Deep learning model performance reporting

I am working on Human activity recognition via smart device sensors data by using deep learning. However, I am confused to report the results of my deep learning architecture. Therefore, I would like to request that, please guide me in this regard if it is possible. Let me share the detailed step by step:

1- Dataset description:

Data is comprised of time-series sensor data and an imbalanced Dataset. The data set contains 12 classes of data and needs prediction human physical activities.

2- DataSet Distribution

Suppose we have ten-person data. The distribution of the data sets is as follows:

  • 6 for training
  • 2 for Validation
  • 2 for Testing

3- According to my knowledge, we Can Monitor the model performance in two ways and take action accordingly in the Human activity Recognition. These two methods are as follows:

Early Stopping Training
Model Checkpoint

Early Stopping Training:

Stop training when a validation metric has stopped improving. I am using TensorFlow Keras. Here is the code for early stopping training:

early_Stopping = tf.keras.callbacks.EarlyStopping(monitor='val_loss', mode = 'min', patience=10, restore_best_weights=True)

I am using 300 epochs, and training typically ends after 20 to 30.

After terminating the training phase, I feed test data data to the model and obtain the result. As per the code line, the model retrieves the best epoch weights (from the validation data) and tests the data (using the test data part) using those weights. I am using only test data set results for reporting.

Model Checkpoint:

is a callback to save the model weight during training. So the model or weights can be loaded later to continue the training from the state saved/ or use to test the testing Data.

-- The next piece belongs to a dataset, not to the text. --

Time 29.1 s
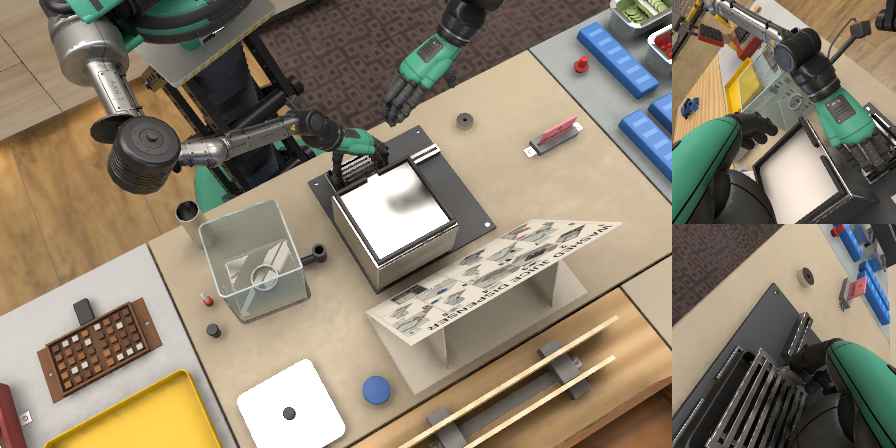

Besides that, one other popular way to report the results in deep learning:

Feed your test data to the model after each epoch during training to obtain performance. Then, after training is complete, choose the best epoch result of the test data.

Need Advice:

I’m looking for advice because I’m currently only using Early Stopping Training mechanism. And I’m looking for a Model checkpoint right now. However, the third method is quite popular and seems it will produce better performance values than the Early Stopping Training and Model checkpoint. So, could you please advise me on which technique I should utilize and report on?

Hi @Nafees

You can use either of these training mechanism. Early Stopping will ensure that the performance of the model at its optimal point and can consider using Model Checkpoint as a secondary method to save the model weight during training which can be loaded later to continue the training from the saved state or can be used to test the testing Data. You can use save_best_only parameter in the ModelCheckpoint callback to have best model saved.

You can also try using the hyperparameter tuning mechanisms using Keras tuner to get the best epoch results. Please refer to the mentioned link to explore about the Keras Tuner. Thank you.

Thank you for your response, even though it has been 2 years since I posted my question. I appreciate your effort and dedication.